Is there any other password program which is really safe?
If you have access to the host machine, you can just read the passwords no need to crack them. See here, and even that piece of code is bloated because it puts the username, password and URL in a nice HTML table instead of dumping to a .txt file.
There is a program called "iStealer" which can be bound to a legit exe which snatches all IE/FF passwords as well as serial numbers for many installed applications and sends them out via FTP. I believe it has anti-sandboxie and anti-vm capabilities also. Nasty stuff.

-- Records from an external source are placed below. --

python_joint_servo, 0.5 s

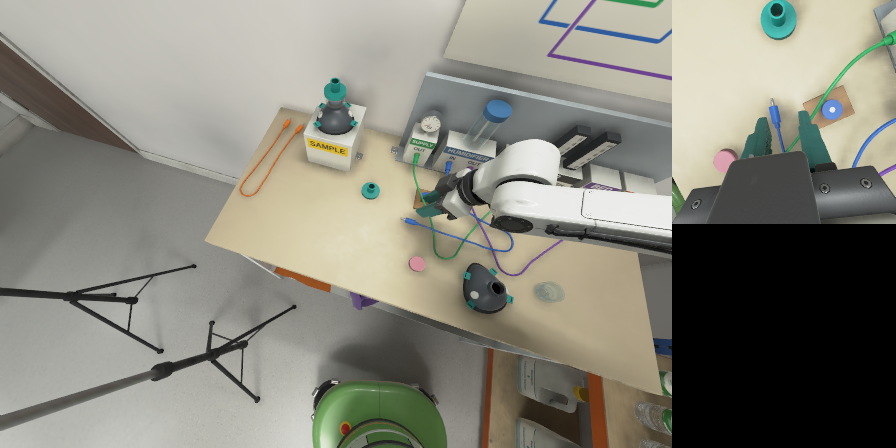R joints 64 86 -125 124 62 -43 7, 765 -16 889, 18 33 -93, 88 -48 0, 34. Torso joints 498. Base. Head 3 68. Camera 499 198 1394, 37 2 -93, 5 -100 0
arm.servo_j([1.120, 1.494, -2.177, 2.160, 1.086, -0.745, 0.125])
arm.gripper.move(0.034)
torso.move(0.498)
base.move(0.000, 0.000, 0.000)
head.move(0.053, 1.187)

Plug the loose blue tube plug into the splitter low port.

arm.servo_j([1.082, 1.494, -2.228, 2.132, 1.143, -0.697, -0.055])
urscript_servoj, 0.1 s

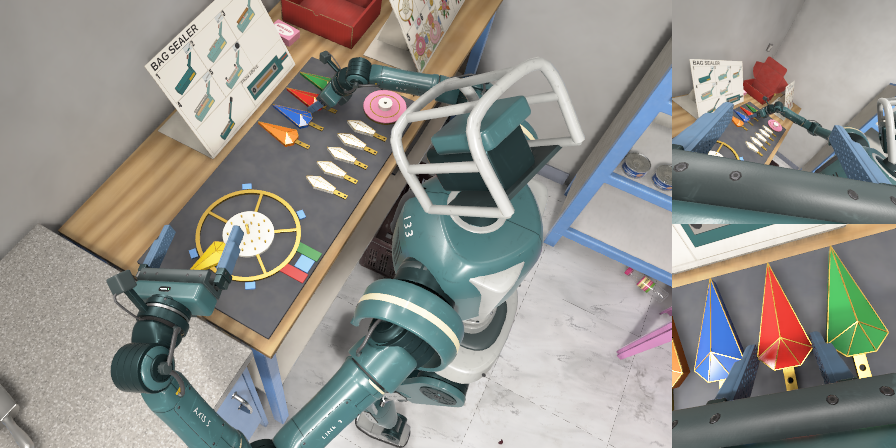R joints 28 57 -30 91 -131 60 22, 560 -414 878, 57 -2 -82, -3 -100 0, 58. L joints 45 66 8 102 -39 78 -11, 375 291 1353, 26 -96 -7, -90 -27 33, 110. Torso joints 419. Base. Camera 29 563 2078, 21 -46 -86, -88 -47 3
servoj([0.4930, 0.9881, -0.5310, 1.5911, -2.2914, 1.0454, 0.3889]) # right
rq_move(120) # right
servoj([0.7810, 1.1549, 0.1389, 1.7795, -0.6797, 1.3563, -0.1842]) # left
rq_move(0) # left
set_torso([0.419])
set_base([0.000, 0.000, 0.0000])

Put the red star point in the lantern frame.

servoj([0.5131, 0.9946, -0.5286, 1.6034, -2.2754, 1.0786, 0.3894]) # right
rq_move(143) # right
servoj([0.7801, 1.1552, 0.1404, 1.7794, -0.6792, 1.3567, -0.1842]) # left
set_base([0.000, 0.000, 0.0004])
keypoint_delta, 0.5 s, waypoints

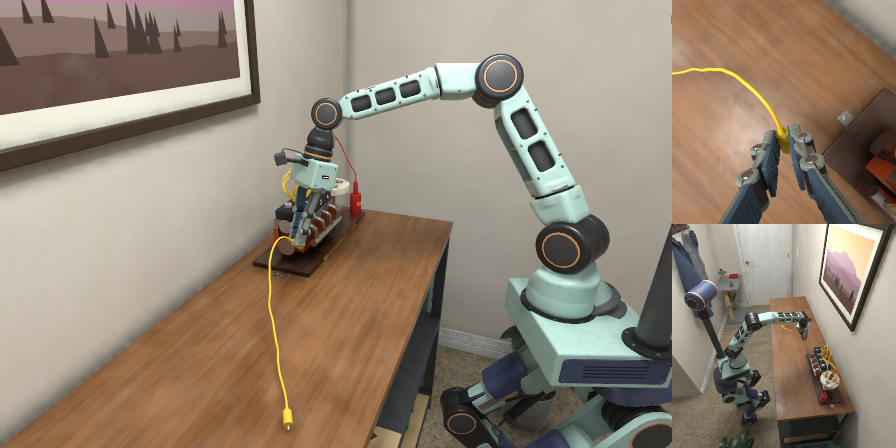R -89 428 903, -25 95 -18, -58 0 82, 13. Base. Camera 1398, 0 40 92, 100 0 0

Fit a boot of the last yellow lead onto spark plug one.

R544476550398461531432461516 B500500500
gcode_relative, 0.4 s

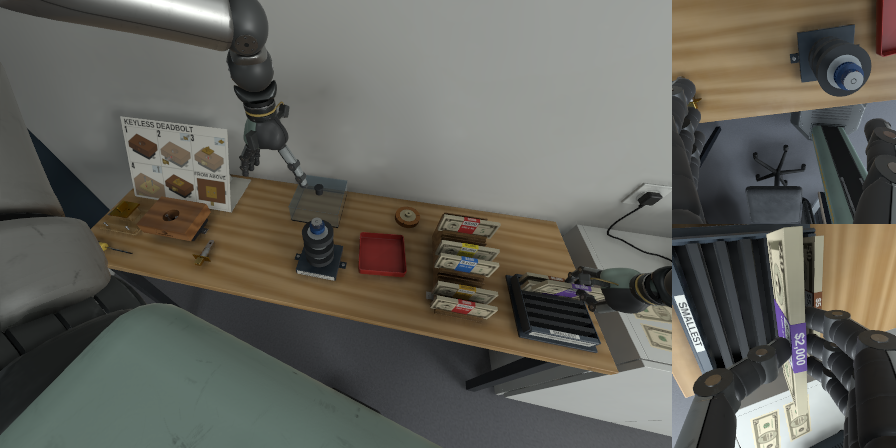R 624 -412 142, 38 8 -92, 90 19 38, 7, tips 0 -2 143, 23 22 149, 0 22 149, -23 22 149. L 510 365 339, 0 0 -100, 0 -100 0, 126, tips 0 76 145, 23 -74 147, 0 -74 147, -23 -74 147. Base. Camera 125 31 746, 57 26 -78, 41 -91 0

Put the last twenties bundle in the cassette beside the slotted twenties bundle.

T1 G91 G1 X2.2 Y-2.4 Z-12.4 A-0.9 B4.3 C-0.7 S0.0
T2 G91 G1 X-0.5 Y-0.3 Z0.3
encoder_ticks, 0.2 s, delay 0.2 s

Take a look at KeePass for storage: http://keepass.info/
I am no expert in any of this stuff but I learned some time ago, from folks who seemed to know, that browser-based password managers are not safe. I try to discourage everyone I can about using one. I agree that an independent password manager like KeePass is a better way to go.
If you put master password nobody could decrypt the info. This is how it's meant to be used.
Yes, this makes it much more secure. Good you mentioned that... I totally forgot about it.
Give a try to PasswordMaker
According to PM FAQ:
«Where are the generated passwords stored?
Nowhere. The generated passwords are calculated on-the-fly as they are needed. The RAM used to store and calculate the generated passwords is proactively cleared to prevent passwords from being stored in a swap file/virtual memory/paging file. »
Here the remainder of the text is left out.